Add the warm milk (105°-110°F), egg, pumpkin, sugar, yeast, salt, spices and 1 cup of flour to the bowl of a stand mixer fitted with the paddle attachment. Mix on low speed until combined. Scrape down the paddle and switch to the dough hook.
With the mixer running on low, add the remaining flour 1/2 cup at a time until the dough begins to pull away from the sides. It will be slightly sticky, but not so much as it sticks to your fingers and leaves dough behind. Knead on low for 2-3 minutes until it all comes together in a smooth, very soft dough.
Transfer the dough to a large, greased bowl and cover with plastic wrap. Let rise in a warm spot until doubled, about 1.5-2 hours.
While the dough rises, prepare the filling by combining the softened butter with both sugars and cinnamon together in a small bowl. Prepare a 9x13 pan by spraying with pan spray and setting aside.
Once the dough has finished rising, turn it out onto a lightly greased surface. Gently roll into a 16x12-inch rectangle. Spread the cinnamon sugar butter across the dough, leaving about a ½-inch border along the top and bottom of the dough.
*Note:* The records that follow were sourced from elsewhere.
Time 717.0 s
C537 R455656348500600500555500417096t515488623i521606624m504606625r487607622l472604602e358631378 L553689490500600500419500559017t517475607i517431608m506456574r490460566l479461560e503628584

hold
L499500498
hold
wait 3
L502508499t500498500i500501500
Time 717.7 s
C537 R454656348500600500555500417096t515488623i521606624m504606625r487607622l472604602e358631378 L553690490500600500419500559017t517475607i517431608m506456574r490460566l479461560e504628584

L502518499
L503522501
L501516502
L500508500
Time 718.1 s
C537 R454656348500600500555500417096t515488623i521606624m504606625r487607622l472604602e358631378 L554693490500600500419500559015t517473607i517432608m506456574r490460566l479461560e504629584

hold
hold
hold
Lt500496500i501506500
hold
Roll the long side of the dough up into a tight roll and place with the seam side down. Slice into 12 even rolls. Place rolls in the prepared baking pan and cover with plastic wrap.
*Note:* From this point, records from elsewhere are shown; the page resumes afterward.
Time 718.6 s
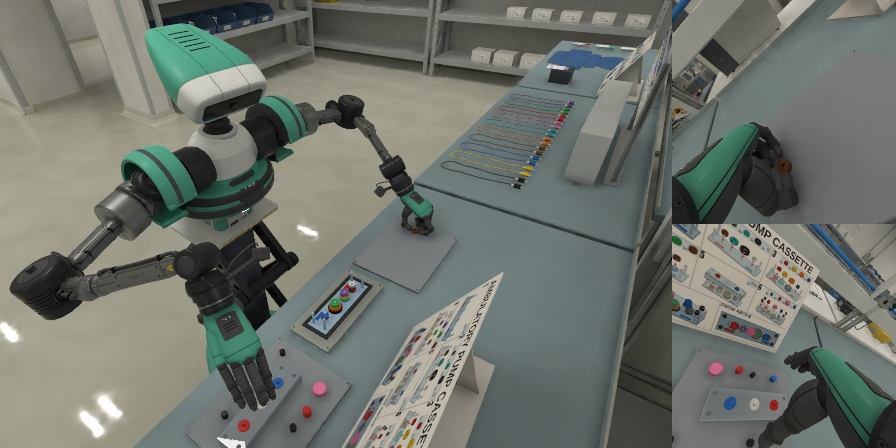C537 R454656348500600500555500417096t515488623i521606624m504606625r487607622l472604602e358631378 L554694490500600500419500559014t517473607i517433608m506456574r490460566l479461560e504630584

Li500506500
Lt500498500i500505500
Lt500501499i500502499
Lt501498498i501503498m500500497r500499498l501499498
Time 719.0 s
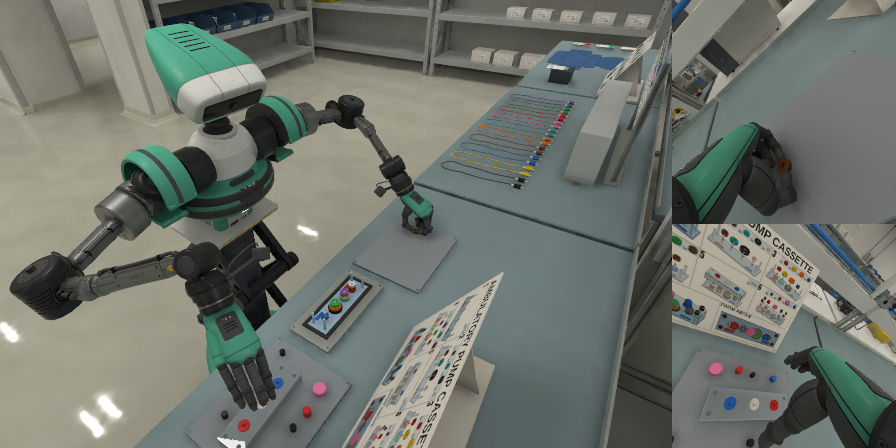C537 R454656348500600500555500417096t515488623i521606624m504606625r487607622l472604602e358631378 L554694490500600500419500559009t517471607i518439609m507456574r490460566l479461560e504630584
Let rise in a warm place for 1 hour, or until doubled in size. When the rolls are nearly doubled in size, preheat the oven to 350°.
Once the rolls are done rising, remove the plastic wrap and bake for 23-25 minutes, until they are a light golden-brown color.
Prepare the frosting by combining the cream cheese, milk, vanilla, and powdered sugar until smooth. Spread over the warm rolls. These rolls are best served warm.